IATSE says it has locked in a contract for the crew of Beast Games Season 3, bringing union coverage to one of the largest productions tied to the Mr. Beast empire.

The union announced Monday that the agreement followed the producers' voluntary recognition of the crew's desire to organize. According to IATSE, the contract covers more than 500 crew members working on the Greenville, N.C.-based production. That scale alone makes the deal notable: it extends formal labor protections across a sprawling entertainment operation built for speed, spectacle, and massive online audiences.

The deal signals that even digital-first entertainment giants now face the same labor pressures and expectations that reshaped film and television production.

The agreement also marks a broader shift in where union power shows up. For years, labor fights centered on Hollywood studios and legacy media companies. Now, reports indicate that workers on creator-led productions want the same basic guarantees on pay, hours, and working conditions that union crews have long pushed to secure elsewhere. In that sense, Beast Games looks less like an outlier and more like a sign of where the business is heading.

Key Facts

  • IATSE announced a deal covering crew on Beast Games Season 3.
  • The union says the contract applies to more than 500 crew members.
  • The Greenville, N.C.-based production followed producers' voluntary recognition of the organizing effort.
  • The development links a major creator-led production to formal union representation.

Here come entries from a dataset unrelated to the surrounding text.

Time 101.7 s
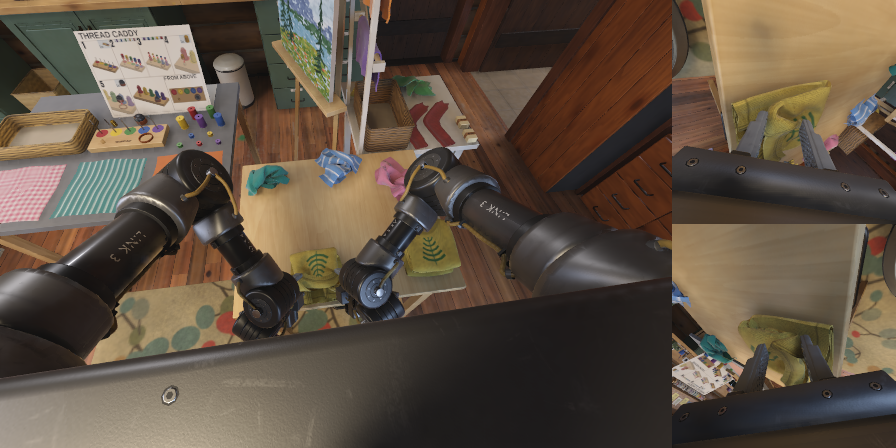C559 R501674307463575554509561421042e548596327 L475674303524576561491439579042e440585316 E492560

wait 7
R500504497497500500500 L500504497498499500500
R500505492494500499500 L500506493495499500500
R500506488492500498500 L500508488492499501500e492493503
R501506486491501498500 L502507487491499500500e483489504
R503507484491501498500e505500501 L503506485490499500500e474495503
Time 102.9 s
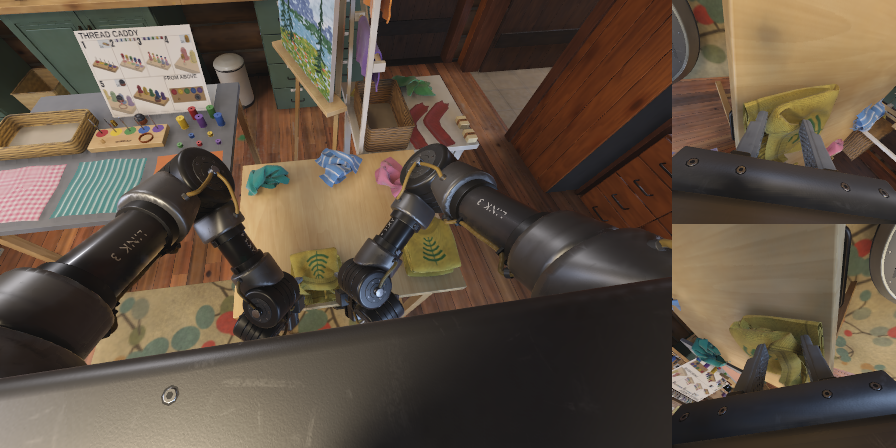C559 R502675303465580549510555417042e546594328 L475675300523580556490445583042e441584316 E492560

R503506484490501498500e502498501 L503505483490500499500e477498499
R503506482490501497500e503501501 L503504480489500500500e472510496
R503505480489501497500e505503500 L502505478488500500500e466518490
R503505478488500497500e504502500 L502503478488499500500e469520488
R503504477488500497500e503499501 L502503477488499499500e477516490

What the contract includes has not been detailed in the source summary, but the significance is already clear. A production of this size does not just set schedules and budgets; it sets expectations across a fast-growing corner of entertainment where internet creators increasingly operate at studio scale. If more crews follow this path, the line between digital production and traditional Hollywood labor rules could narrow fast.

What comes next matters beyond one season of one show. The next test will center on how this contract works in practice and whether it becomes a model for other high-profile creator businesses. If it holds, the deal could give crews on similar productions a clearer route to organize — and push digital entertainment closer to the labor standards that now shape the rest of the industry.